Out-of-town tryouts were staged in Washington, DC, Baltimore, and Boston to excellent business but mixed reviews. Things were just as chaotic backstage, as comedy star Lewis dominated the production and had serious arguments with producer Cohen, co-star Redgrave, and writer-adaptor Abe Burrows. "Lewis and Miss Redgrave had been having a much publicized feud," according to an account in the Pittsburgh Press. "He would neither rehearse nor perform any songs with her, reports said." The frantic activity extended to several sudden cast changes during the Boston run, including dancer Tommy Tune being called in on Saturday, January 15 to debut in a specialty act on the following Monday.

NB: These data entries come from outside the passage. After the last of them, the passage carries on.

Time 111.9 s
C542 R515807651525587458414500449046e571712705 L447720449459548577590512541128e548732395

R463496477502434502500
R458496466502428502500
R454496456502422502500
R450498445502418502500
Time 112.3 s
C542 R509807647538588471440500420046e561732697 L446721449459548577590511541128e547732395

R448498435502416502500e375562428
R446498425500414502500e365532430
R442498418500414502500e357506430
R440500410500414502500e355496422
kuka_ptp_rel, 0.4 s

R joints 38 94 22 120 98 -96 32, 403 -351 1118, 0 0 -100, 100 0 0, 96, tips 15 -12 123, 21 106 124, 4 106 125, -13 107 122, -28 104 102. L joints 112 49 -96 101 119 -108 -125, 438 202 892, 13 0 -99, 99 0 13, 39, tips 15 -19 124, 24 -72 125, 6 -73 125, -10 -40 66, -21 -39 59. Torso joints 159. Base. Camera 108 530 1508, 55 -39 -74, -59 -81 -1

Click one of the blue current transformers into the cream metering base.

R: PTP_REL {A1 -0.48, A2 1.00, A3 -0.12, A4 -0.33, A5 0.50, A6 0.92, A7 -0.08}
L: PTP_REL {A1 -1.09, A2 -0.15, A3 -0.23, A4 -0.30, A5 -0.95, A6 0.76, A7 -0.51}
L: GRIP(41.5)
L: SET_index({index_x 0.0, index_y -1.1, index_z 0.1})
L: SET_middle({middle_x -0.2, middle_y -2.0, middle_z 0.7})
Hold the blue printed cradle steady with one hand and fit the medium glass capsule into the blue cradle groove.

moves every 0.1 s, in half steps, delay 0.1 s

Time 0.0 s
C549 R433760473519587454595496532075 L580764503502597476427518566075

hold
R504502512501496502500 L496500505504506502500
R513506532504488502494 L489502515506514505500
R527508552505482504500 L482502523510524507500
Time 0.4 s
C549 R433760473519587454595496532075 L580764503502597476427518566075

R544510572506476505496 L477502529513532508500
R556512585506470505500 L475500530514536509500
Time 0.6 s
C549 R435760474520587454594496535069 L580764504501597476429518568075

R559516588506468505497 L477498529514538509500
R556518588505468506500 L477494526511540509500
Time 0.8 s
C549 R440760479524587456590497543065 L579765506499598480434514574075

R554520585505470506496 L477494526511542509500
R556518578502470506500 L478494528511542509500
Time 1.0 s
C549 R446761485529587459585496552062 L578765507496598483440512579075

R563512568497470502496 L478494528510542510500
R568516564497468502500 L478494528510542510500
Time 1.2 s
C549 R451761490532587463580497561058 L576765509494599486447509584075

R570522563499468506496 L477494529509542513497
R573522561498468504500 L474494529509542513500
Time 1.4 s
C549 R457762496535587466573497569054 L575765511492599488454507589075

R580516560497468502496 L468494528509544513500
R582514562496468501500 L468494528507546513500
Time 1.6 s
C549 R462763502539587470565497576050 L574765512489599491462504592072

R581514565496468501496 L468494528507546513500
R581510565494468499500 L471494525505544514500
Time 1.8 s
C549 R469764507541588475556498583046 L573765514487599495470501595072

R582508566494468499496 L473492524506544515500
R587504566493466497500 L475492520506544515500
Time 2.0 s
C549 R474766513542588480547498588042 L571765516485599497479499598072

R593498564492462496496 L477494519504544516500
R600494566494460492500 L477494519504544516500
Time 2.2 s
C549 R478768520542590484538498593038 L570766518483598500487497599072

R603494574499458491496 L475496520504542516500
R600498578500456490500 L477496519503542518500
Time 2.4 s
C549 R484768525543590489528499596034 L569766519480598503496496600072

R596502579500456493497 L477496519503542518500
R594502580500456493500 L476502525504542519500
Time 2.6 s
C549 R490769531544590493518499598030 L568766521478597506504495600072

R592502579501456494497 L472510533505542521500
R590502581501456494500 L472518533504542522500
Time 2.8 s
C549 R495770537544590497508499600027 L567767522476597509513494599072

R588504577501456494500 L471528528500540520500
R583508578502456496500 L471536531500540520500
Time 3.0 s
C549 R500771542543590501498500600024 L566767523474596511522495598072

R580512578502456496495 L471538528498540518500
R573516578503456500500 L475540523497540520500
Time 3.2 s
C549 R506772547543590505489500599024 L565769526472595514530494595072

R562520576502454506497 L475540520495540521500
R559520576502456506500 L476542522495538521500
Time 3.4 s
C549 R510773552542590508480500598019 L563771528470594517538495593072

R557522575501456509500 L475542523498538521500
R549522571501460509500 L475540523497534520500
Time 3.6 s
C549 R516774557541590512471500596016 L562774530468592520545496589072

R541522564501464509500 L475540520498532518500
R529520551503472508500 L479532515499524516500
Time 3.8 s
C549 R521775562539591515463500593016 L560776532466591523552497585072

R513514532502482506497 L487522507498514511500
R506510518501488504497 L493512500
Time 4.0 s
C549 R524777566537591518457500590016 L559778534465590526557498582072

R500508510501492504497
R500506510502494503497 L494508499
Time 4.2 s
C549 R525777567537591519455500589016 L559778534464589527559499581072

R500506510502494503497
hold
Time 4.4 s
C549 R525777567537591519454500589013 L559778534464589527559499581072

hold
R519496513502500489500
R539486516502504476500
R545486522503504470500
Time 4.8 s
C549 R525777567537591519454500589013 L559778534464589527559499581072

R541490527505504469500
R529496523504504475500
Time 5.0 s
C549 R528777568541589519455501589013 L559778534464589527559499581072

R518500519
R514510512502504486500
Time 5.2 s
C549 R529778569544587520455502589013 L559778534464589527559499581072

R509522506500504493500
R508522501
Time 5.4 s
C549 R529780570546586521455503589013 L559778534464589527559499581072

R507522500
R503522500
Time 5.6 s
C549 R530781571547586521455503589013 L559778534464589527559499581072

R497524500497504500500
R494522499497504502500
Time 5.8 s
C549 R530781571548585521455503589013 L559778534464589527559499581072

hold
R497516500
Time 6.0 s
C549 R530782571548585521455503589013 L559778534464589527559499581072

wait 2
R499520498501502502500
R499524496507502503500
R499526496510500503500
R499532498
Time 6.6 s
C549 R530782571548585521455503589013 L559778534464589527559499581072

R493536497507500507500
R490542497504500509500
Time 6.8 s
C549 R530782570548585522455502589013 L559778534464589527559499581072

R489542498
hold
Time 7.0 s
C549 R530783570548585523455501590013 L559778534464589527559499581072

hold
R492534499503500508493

The next day (Tuesday, January 18), NBC executives flew to Boston to see the show, and were so upset by what they saw that they expressed grave concerns to Cohen. The following day, Cohen abruptly closed the show and canceled both the Broadway engagement and the TV spectacular, forfeiting the million-dollar payment from NBC. "It's not ready for Broadway and cannot be made so in three remaining weeks before the opening," Cohen said. Cohen's spokesman subsequently announced that the stars would be replaced: "Recasting means recasting, and that's it." As reported by columnist Dan Lewis, "Those close to the producer expressed doubt that he would recast or revive the project -- that it was indeed a dead issue." NBC replaced the scheduled Hellzapoppin opening with the 1968 movie hit 2001: A Space Odyssey.

===Film===

Olsen & Johnson starred in the screen adaptation of Hellzapoppin', produced by Universal Pictures in 1941. Although the Broadway cast was initially slated to appear in the film, no one from any of the stage productions appeared in the film except Olsen & Johnson, Catherine Johnson, and the dance ensemble Whitey's Lindy Hoppers.

Hellzapoppin was reissued to theaters in 1948 (by Realart Pictures) and released to local television stations in 1956. Universal withdrew the film in 1968 after Alexander H. Cohen bought the rights to the Olsen & Johnson show.